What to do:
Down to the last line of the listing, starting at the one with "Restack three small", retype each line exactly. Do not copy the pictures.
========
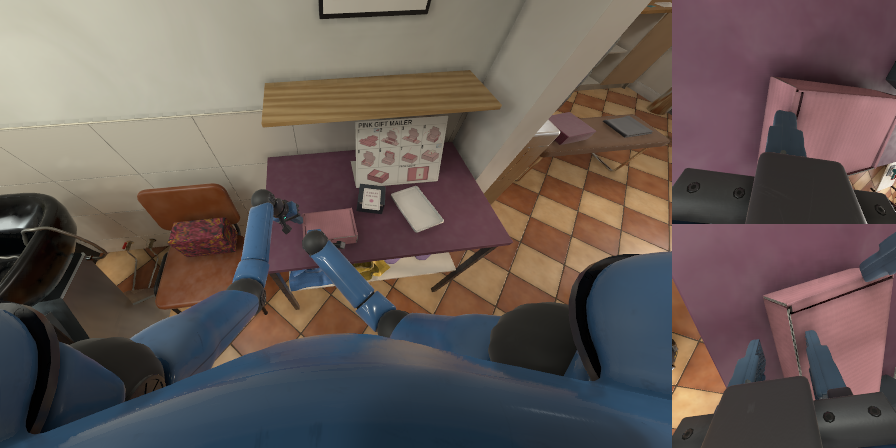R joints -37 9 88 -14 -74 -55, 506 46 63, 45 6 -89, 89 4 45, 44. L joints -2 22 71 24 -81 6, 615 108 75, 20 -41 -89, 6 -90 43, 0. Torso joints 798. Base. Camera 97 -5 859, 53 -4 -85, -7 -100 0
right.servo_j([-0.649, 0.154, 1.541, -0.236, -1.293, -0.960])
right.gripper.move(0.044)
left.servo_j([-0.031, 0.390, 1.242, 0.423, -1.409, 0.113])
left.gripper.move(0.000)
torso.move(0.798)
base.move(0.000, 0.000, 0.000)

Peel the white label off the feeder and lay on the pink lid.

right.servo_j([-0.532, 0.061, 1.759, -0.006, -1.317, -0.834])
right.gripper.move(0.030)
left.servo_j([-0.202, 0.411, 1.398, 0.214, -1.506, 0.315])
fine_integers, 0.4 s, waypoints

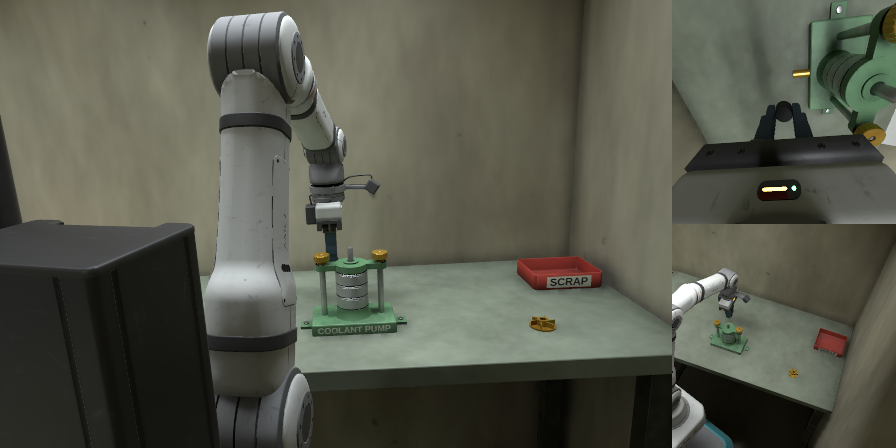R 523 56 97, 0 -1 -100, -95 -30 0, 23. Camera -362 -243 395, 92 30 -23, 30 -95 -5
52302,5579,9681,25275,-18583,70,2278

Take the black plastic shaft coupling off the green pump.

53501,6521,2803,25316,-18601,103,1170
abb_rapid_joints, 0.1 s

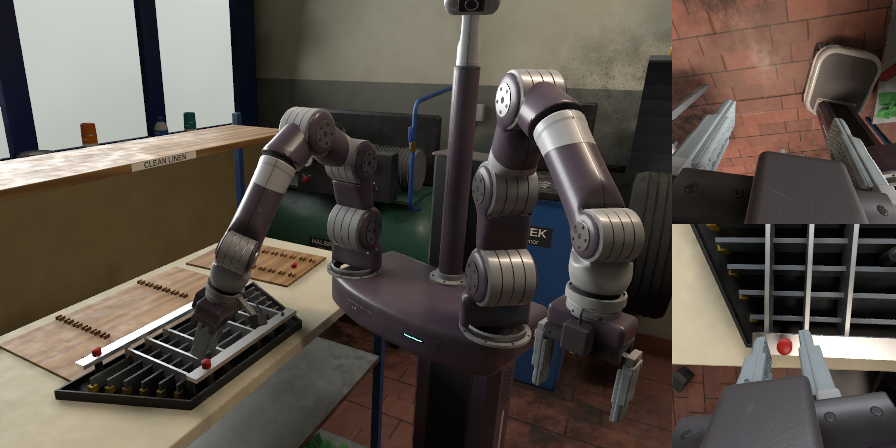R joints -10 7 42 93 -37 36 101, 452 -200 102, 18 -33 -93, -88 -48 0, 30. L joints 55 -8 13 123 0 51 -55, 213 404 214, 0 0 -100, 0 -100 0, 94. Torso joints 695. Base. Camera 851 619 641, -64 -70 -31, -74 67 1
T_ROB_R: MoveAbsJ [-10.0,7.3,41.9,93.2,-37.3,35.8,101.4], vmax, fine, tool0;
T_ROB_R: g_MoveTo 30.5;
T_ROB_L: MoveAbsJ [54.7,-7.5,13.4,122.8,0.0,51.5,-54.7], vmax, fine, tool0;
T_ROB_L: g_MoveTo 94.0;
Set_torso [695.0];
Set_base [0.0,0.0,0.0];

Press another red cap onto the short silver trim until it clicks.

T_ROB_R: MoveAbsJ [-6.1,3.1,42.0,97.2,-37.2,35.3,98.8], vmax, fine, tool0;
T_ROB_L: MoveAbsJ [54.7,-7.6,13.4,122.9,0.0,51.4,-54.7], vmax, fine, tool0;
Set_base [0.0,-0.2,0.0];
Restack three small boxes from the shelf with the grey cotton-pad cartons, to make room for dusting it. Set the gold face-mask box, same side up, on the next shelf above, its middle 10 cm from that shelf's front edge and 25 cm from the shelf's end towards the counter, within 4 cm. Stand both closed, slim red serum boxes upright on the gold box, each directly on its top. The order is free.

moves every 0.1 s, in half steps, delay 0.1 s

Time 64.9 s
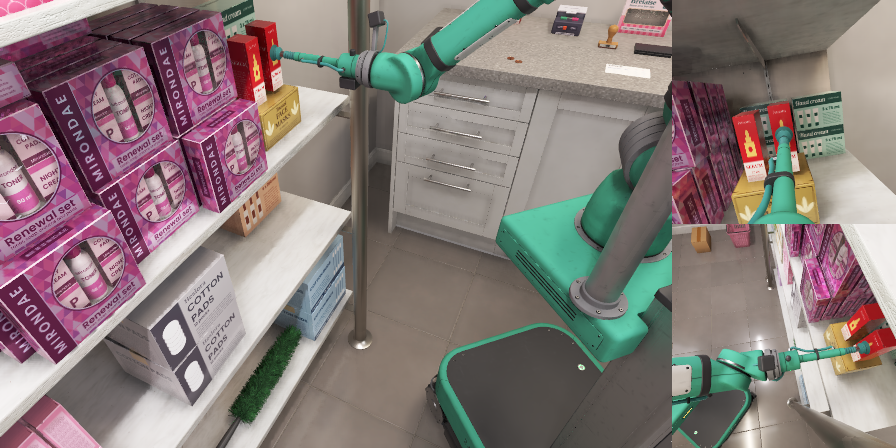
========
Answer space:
Restack three small boxes from the shelf with the grey cotton-pad cartons, to make room for dusting it. Set the gold face-mask box, same side up, on the next shelf above, its middle 10 cm from that shelf's front edge and 25 cm from the shelf's end towards the counter, within 4 cm. Stand both closed, slim red serum boxes upright on the gold box, each directly on its top. The order is free.

moves every 0.1 s, in half steps, delay 0.1 s

Time 64.9 s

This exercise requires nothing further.